Jesus is the Man! You are the Friend! And so if no one has ever truly loved you as you long to be loved, want to be loved, need to be loved, let it go! Let it go if you can and rejoice because the greatest love ever given has been poured out for you. And the joy that comes with it will surprise you like you have never been surprised before.

And so let us take a closer look now, to discover what Jesus means in today’s gospel when he talks about abiding in his love, about commandments, and about prayer.
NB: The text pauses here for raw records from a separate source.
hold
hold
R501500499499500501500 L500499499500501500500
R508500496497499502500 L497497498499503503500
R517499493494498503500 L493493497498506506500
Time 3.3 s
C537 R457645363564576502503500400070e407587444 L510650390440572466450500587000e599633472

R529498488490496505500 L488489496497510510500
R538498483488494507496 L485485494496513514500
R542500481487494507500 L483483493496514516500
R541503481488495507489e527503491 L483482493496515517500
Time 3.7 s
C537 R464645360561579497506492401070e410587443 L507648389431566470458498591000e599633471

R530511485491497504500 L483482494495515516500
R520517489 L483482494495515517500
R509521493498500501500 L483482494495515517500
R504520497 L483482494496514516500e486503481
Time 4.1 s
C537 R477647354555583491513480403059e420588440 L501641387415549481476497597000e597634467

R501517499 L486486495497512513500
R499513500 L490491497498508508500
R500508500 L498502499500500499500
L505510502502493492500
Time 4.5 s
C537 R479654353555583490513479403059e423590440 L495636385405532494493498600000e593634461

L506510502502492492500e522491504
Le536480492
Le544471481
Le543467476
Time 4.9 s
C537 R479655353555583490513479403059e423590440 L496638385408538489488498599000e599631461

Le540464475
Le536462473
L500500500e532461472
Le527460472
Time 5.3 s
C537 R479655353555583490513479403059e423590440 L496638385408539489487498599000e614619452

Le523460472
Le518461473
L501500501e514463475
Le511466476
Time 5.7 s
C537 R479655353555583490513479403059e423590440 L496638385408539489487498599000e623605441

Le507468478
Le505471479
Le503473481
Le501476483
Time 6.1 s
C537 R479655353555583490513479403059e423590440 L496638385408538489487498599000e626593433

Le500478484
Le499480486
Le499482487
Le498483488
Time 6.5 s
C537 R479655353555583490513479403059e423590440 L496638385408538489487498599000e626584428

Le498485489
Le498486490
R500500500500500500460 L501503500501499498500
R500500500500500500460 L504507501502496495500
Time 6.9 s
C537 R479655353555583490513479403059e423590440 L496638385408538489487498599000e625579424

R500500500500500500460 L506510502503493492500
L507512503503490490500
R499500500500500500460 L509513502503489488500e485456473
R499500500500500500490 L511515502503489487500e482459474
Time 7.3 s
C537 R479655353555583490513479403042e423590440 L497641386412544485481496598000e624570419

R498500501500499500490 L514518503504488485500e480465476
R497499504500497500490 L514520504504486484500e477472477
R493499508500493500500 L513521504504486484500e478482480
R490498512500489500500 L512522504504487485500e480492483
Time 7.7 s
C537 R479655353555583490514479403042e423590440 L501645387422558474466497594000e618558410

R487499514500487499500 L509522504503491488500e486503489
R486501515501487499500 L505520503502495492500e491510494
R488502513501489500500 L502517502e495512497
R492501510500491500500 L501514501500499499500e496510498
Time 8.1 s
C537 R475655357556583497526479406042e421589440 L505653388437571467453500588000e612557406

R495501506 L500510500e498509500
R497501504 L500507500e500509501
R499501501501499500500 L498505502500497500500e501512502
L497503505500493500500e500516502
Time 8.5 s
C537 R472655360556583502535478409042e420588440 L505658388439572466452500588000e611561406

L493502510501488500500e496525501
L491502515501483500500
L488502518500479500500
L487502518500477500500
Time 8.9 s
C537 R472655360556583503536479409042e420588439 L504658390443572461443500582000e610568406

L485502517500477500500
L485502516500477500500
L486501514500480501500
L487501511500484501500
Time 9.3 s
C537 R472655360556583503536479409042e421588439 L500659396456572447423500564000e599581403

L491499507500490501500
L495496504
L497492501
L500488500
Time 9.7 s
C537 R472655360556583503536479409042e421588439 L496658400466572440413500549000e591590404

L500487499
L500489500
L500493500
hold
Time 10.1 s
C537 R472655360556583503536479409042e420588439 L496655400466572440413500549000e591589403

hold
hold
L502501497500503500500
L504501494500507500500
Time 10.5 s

When the Lord tells us to abide in him he is referring to his earlier saying, “I am the Vine, you are the branches.” Jesus is the source of our life. Jesus is our Nourishment. And as we enter into Holy Communion with him we “bear much fruit.” That is to say we grow bigger, plusher, lusher, fatter and fatter feeding on divine love until we have “gained” the weight of God! That’s what happens when the baptized feast on his Word as we are doing now; and when they feed on his Body and Blood as we will do shortly.

This, in turn, makes us heavy with sacrificial love for one another but it is no burden, no burden at all as St. John writes. (1 Jn 5:3) This is not the theoretical love that pseudo intellectuals chatter about in coffee houses. But the love that Jesus has in mind is the love that changes diapers in nursing homes and glorifies God for the privilege. It rejoices in washing feet, and finds fulfillment in becoming the servant of all.

And what are the commandments that our Lord speaks about here? Not the Ten Commandments, but the "two commandments". The "two great Eucharistic commandments" that he gave on the night in which he was betrayed.

First: “Love one another just as I have loved you!”

And secondly, “Do this in remembrance of me!”

But these two are really one as St. John makes clear in his epistle. (1 Jn 14:21) In it he teaches us that it is impossible to Commune with a person you do not love; or to love a person with whom you will not Commune -- because the love that Jesus talks about here is made manifest at the altar; practiced in the world; and there is none greater!

And, finally, what does Jesus mean when he says, “so that whatever you should ask the Father in my name he will give you.” What is not being said here is that: If we obey the 10 Commandments then God will answer our prayers. That is not a teaching of Scripture in St. John or anywhere else. But a flat denial of the grace of God who: “causes his sun to shine, and his rain to fall, on the good and the evil alike.” (Mt. 5:45) And who “sent his Only Son into the world so that we might live by him.” (1 John 4:9)

But since these chapters of St. John are concerned with Holy Communion we should most likely hear the Lord’s saying about prayer to refer to the Eucharist itself which was first instituted, and is still consecrated by “the word of God and prayer.” (1 Tim 4:5) What the church calls “the Eucharistic Prayer.”

It seems most likely that Jesus is promising here that the gift of his Body and Blood, which the church prays for each Sunday, will continue! That it is an irrevocable “covenant of love” that the Father will continue to give us until end of the age – when sacraments will no longer be needed. No longer needed because we will see our Lord as he is, be filled with his joy, and abide in his never-ending love. Amen.